Starting with your organic forms with contour curves, for the most part you're doing a good job, especially when it comes to sticking to the characteristics of simple sausages (aside from the slight tendency to stretch out some of your ends, making them more ellipsoid than circular), though there are a couple things I wanted to call to your attention:

  • The assignment was to do two pages of contour curves - you did one of contour curves, and one of contour ellipses. Not a big deal, but I did want to call that out.

  • I've noticed a number of places where your contour curves and the contour ellipses at the tip of your forms contradict one another at times. We can see this in this sausage specifically, but it's present on most of them on the page of contour curves. When we place a contour ellipse at the end of a sausage, it's really not any different from any of the other contour curves, except that we do so when the tip is facing the viewer - thus making the whole ellipse visible, rather than just a partial curve. Problem is, your contour curves are suggesting that the particular end is facing away from the viewer - but placing an ellipse on it suggests that it is pointing towards the viewer. Here's a quick breakdown of the different way in which a sausage can be represented, depending on how we apply our contour lines. Note how the contour curves and contour ellipses always work together, to both either tell us that an end is facing the viewer, or that it's facing away (in which case we'd draw no ellipse).

  • Lastly, you often seem to be drawing your contour curves with fairly similar degrees. As explained in the Lesson 1 ellipses video, the degree should be shifting wider as we move away from the viewer (though this is also impacted by the turning of the cylindrical structure in space). Generally you did a better job with this in your contour ellipses.

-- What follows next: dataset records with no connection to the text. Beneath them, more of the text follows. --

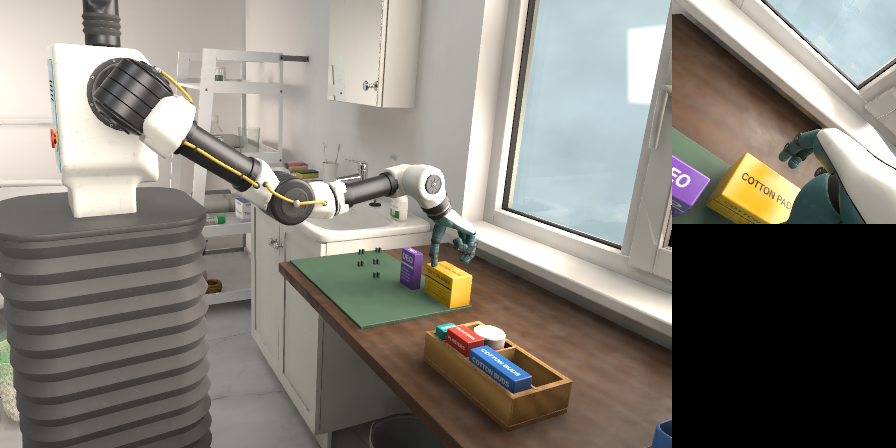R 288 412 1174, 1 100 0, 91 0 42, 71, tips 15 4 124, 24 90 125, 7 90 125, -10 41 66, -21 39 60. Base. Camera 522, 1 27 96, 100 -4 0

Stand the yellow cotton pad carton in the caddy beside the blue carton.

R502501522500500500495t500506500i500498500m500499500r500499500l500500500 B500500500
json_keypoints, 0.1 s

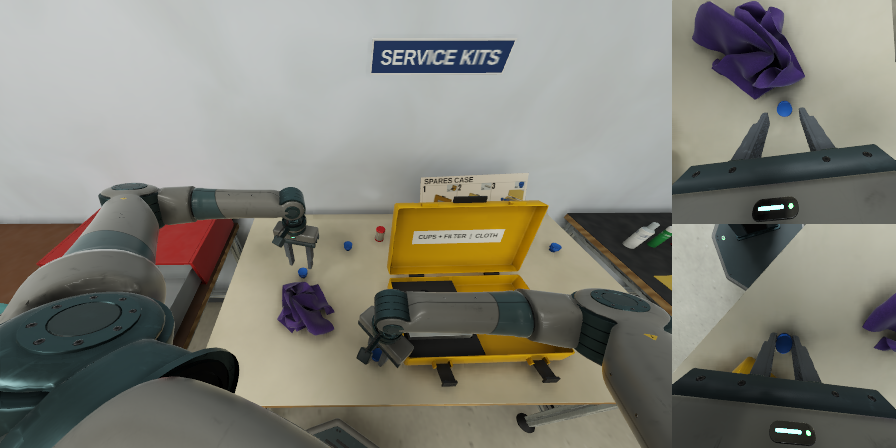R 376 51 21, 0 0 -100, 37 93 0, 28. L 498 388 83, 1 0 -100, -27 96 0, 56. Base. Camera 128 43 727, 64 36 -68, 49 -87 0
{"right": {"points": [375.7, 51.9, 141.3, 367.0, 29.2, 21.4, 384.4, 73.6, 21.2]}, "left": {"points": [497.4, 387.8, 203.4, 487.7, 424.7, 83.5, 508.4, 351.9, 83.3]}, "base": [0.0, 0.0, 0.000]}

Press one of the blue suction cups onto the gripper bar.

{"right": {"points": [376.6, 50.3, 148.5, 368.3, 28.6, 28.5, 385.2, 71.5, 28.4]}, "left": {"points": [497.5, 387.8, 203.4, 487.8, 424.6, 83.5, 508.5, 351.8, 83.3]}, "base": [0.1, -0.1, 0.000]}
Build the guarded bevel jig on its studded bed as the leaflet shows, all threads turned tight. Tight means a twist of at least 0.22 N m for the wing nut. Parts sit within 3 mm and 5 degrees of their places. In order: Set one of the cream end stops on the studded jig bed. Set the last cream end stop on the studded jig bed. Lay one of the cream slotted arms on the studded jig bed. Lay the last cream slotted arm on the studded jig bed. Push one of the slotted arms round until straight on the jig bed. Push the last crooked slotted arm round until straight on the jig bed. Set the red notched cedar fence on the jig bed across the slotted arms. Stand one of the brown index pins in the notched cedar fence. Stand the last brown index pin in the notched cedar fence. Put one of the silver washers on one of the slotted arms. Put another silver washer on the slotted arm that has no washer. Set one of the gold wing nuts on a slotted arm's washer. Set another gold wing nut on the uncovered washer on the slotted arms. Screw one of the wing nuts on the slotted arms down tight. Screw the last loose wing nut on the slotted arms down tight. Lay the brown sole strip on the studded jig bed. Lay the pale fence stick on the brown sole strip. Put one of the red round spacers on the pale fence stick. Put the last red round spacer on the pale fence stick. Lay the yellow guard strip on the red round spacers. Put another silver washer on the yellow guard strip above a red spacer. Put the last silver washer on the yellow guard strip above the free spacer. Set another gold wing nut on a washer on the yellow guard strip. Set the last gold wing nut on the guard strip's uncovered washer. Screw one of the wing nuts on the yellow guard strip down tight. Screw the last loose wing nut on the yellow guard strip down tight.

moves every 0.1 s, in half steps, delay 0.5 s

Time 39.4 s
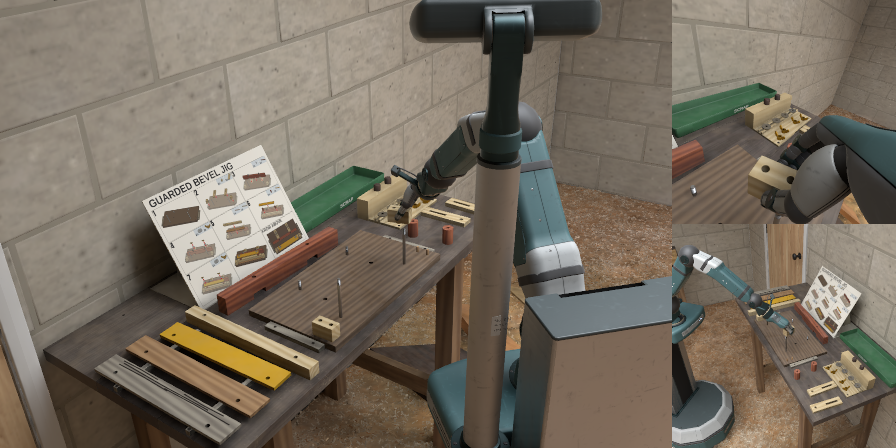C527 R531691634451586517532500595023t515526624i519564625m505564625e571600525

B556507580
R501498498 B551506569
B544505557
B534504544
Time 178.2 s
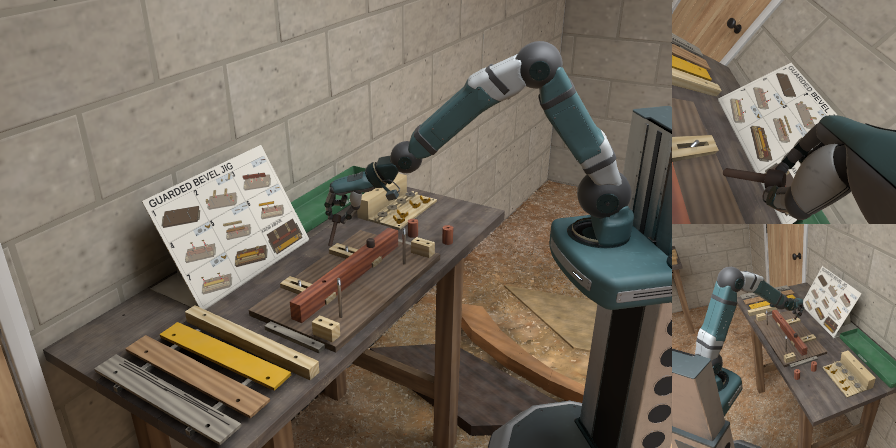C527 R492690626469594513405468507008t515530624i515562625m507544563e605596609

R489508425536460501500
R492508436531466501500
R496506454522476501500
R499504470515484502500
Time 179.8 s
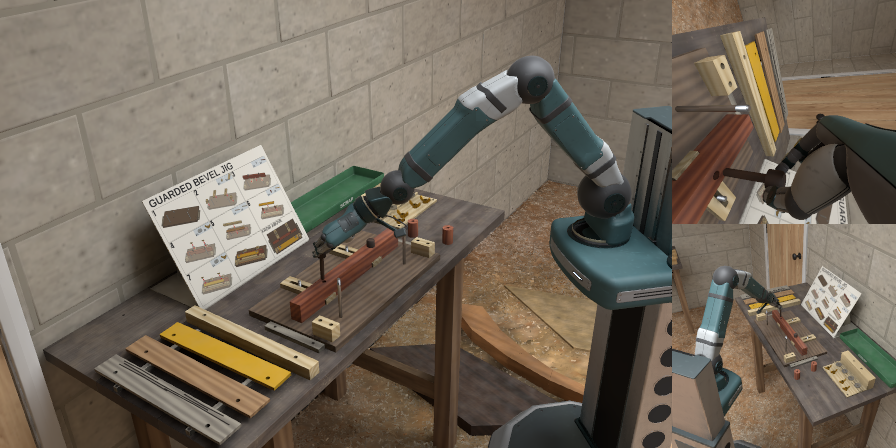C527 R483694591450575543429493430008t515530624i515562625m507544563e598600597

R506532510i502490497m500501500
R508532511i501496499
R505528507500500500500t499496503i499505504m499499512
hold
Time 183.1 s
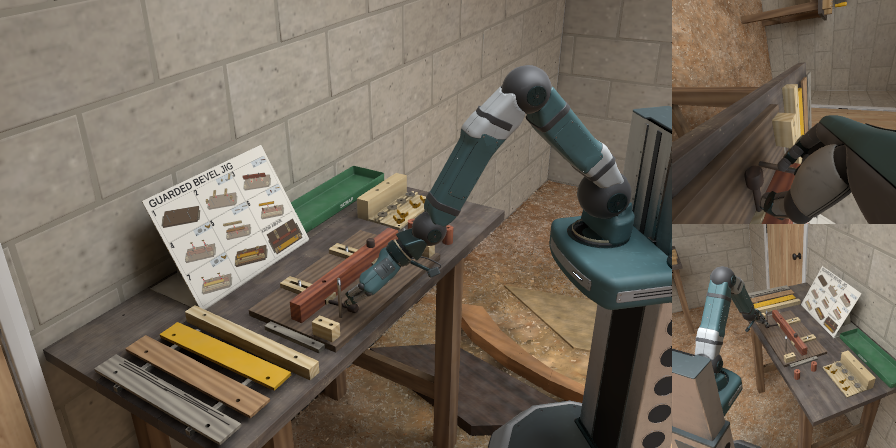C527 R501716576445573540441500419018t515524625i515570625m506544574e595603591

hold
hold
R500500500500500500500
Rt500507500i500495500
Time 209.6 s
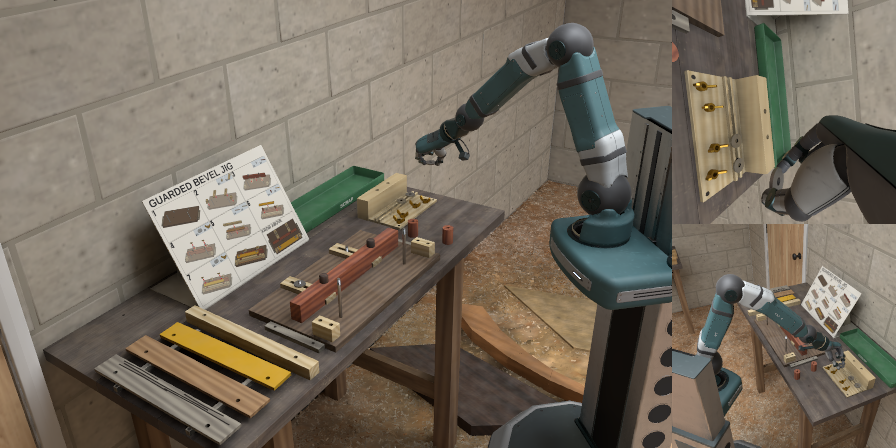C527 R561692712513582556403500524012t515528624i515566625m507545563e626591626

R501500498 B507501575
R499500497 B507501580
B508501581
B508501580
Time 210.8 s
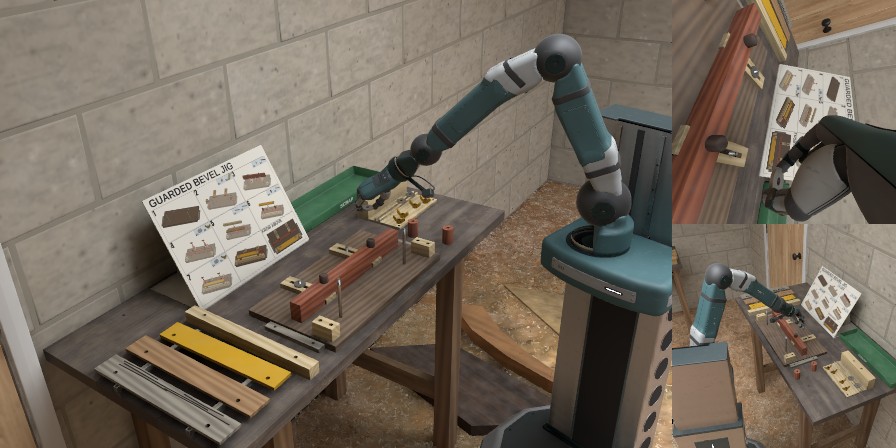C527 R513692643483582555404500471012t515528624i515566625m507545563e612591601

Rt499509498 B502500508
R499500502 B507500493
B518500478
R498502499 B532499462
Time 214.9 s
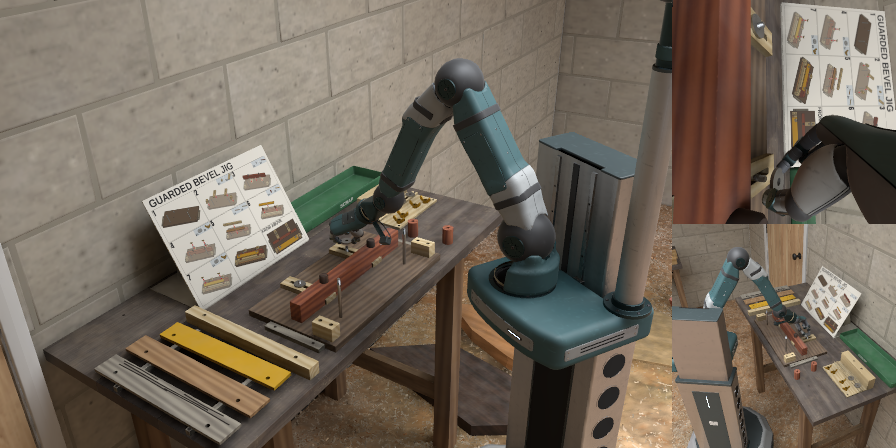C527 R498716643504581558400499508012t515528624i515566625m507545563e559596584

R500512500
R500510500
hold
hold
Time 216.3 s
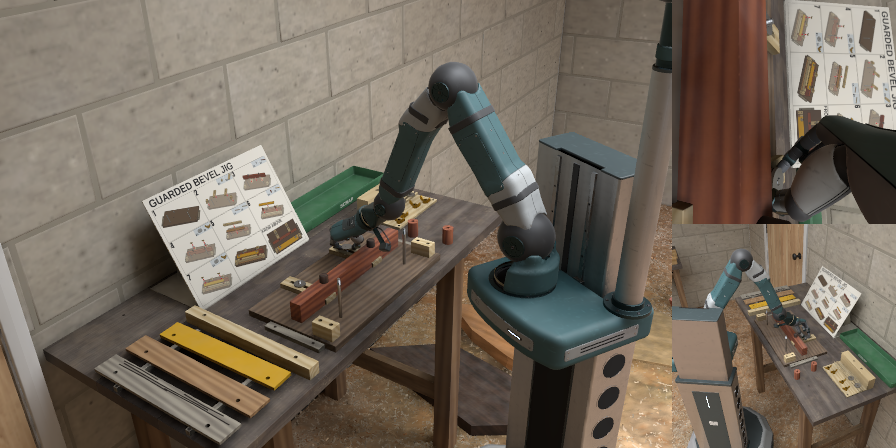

Continuing onto your insect constructions, you're holding well to the core principle of construction - that is, working from simple to complex, and breaking your objects down into simpler pieces, in order to build them back up on the page. There are however ways in which we can push this further, to yield more solid, believable structures as a result, and generally further improving our capacity for spatial reasoning. The way we can achieve this is by more strongly distinguishing between actions we take in 2D space - where we simply put down one-off marks or partial shapes on the page, without necessarily considering how those additions are meant to exist as 3D forms, and the actions we take in 3D space, where we consider how the existing structure exists as a solid, three dimensional element, and how every new addition also exists in 3D, and how they ultimately relate to one another within those three dimensions.

Because we're drawing on a flat piece of paper, we have a lot of freedom to make whatever marks we choose - it just so happens that the majority of those marks will contradict the illusion you're trying to create and remind the viewer that they're just looking at a series of lines on a flat piece of paper. In order to avoid this and stick only to the marks that reinforce the illusion we're creating, we can force ourselves to adhere to certain rules as we build up our constructions. Rules that respect the solidity of our construction.

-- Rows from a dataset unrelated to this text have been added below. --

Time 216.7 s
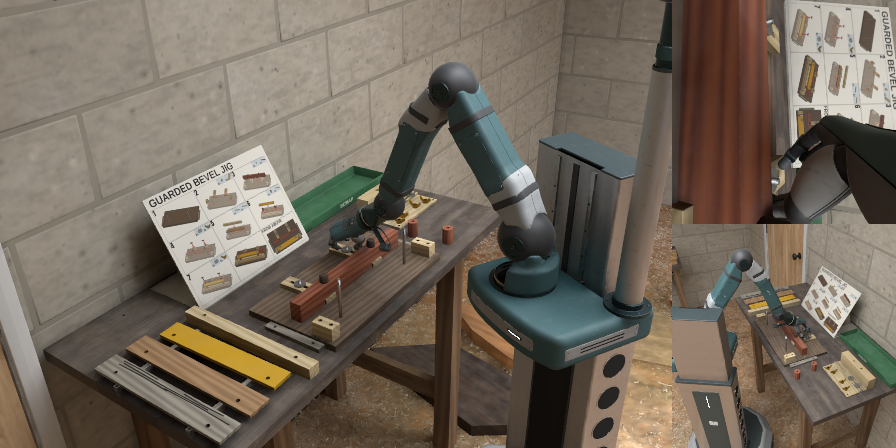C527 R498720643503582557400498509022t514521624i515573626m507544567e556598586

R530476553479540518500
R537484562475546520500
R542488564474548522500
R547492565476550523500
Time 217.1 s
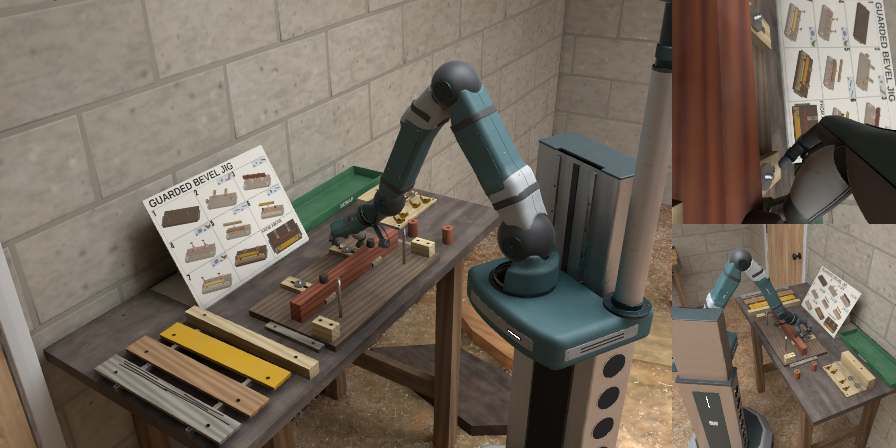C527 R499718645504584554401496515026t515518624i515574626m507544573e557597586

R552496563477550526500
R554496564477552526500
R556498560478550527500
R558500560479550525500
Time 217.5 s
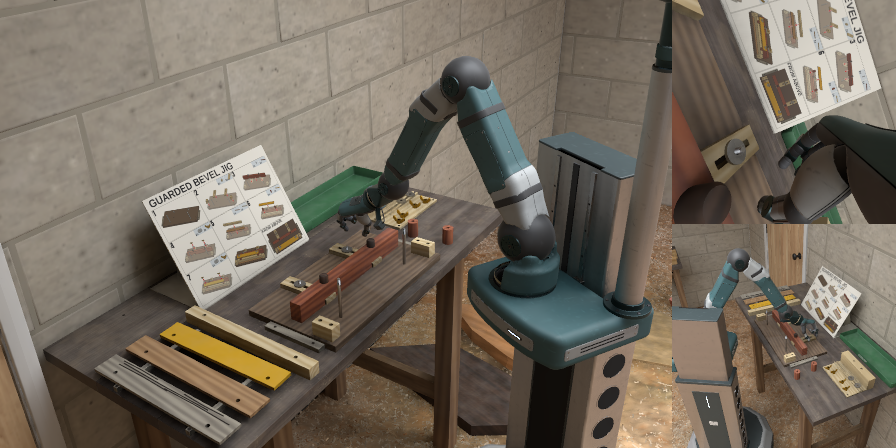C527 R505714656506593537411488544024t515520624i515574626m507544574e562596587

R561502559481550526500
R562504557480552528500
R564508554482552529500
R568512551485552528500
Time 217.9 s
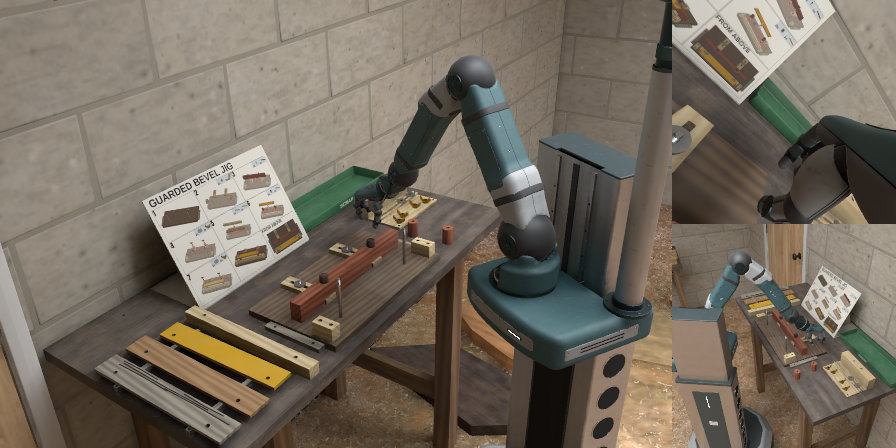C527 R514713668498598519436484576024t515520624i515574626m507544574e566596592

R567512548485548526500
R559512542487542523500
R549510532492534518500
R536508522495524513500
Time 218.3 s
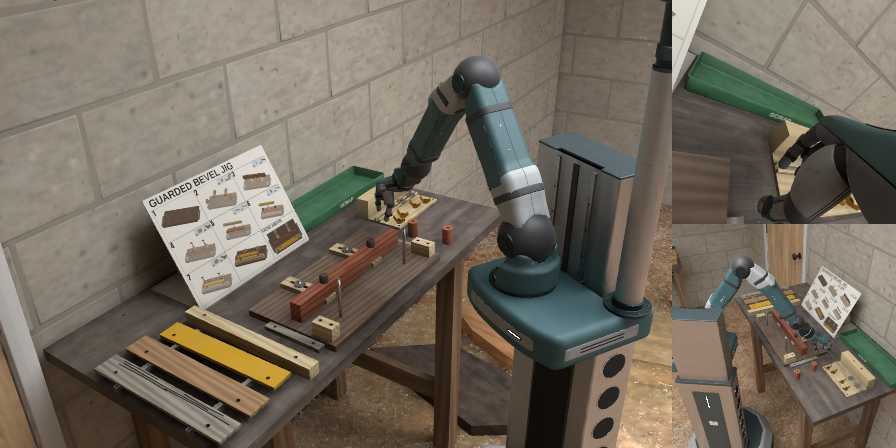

For example - once you've put a form down on the page, do not attempt to alter its silhouette. Its silhouette is just a shape on the page which represents the form we're drawing, but its connection to that form is entirely based on its current shape. If you change that shape, you won't alter the form it represents - you'll just break the connection, leaving yourself with a flat shape. We can see this most easily in this example of what happens when we cut back into the silhouette of a form.

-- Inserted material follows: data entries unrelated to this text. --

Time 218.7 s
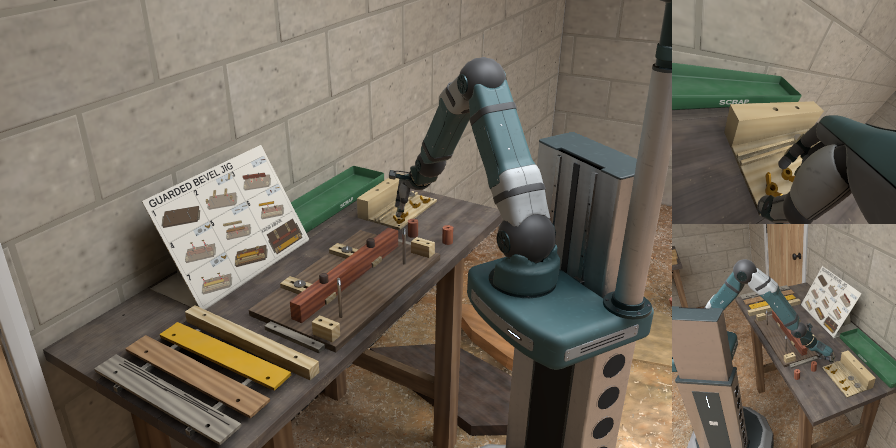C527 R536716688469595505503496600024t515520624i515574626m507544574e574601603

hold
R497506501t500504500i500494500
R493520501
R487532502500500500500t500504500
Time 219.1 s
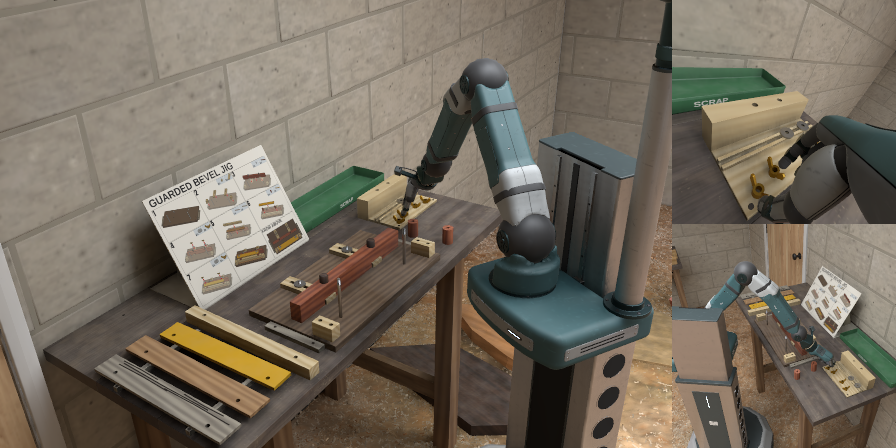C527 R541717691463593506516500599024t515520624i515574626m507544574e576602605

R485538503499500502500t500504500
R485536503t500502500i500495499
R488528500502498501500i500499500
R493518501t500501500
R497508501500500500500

Here on your praying mantis I've marked out in red where you've cut into the silhouettes of your forms, and in blue where you've either extended them or added to them using partial shapes/one-off marks.

Instead, whenever we want to build upon our construction or change something, we can do so by introducing new 3D forms to the structure - forms with their own fully self-enclosed silhouettes - and by establishing how those forms either connect or relate to what's already present in our 3D scene. We can do this either by defining the intersection between them with contour lines (like in lesson 2's form intersections exercise), or by wrapping the silhouette of the new form around the existing structure as shown here.

This is all part of accepting that everything we draw is 3D, and therefore needs to be treated as such in order for the viewer to believe in that lie.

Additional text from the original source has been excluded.